Important libraries for “data science”

R

The entire tidyverse

# This takes a while.
# Go get a coffee or a beer
install.packages("tidyverse")

See here for the free version of the book. Buy it (or have your PI do so) if possible. Documentation is better when people are paid to write it!

Seriously: if you use R a lot, read this book and practice what is within it. Look at the current websites for these projects, and learn the new stuff that’s not in the book! This stuff will speed up your analyses and you will write less code that is more readable!

dplyr

Within tidyverse, extra special mention goes to dplyr, which is the “swiss army knife” package of data.frame processing.

data.table

data.table is an alternative to dplyr.

Speed!

When you are dealing with large data sets, not using dplyr or data.frame is probably costing your orders of magnitude of time. When dplyr first came out, I had analyses go from about a day to “several minutes”.

Interactive graphics

High-performance computing

  • Rcpp lets you write R functions in C++. Rcpp is a mature project. Use this when you have a performance bottleneck.
  • extendr is to rust as Rcpp is to C++. This project is just a few weeks old!

Python

Python is a “general purpose” programming language. Thus, we look to add-on libraries for serious numerical/scientific computing (stuff that R has built-in because it is designed for stats/data analysis). Usually, these libraries are written in C or C++ to be fast, and then Python lets you use it with a nice interface.

numpy

The “numeric Python”, or numpy gives us arrays, matrices, linear algebra operations, vectorized calculations on arrays/matrices, random number generation, and probably some other stuff.

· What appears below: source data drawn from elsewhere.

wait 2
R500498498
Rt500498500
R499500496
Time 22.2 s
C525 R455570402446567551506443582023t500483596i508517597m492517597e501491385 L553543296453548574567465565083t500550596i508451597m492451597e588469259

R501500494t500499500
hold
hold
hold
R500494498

The fundamental type is the array:

import numpy as np

a = np.array([0, 3, -4, 11])
print(a)
## [ 0  3 -4 11]
a = np.identity(4)
print(a)
## [[1. 0. 0. 0.]
##  [0. 1. 0. 0.]
##  [0. 0. 1. 0.]
##  [0. 0. 0. 1.]]

A good book on numpy. (It also covers pandas and matplotlib.)

scipy

A scientific computing library built using numpy. Provides:

  • Numerical optimization
  • Regression
  • More random number features
  • Lots of other things!

pandas

pandas provides pandas.DataFrame, analogous to R’s data.frame. It also provides the “split/apply/combine” functionality of dplyr. Many would argue that dplyr’s interface is more readable, but that’s debatable once the analysis is sufficiently complex.

Book by the lead developer of pandas.

Machine learning tools

Interactive graphics

High-performance computing

  • pybind11 lets you write Python libraries in C++11/14/17. Think Rcpp, but for Python. Mature project. Key tool in my lab!
  • pyO3 is the rust analog of pybind11.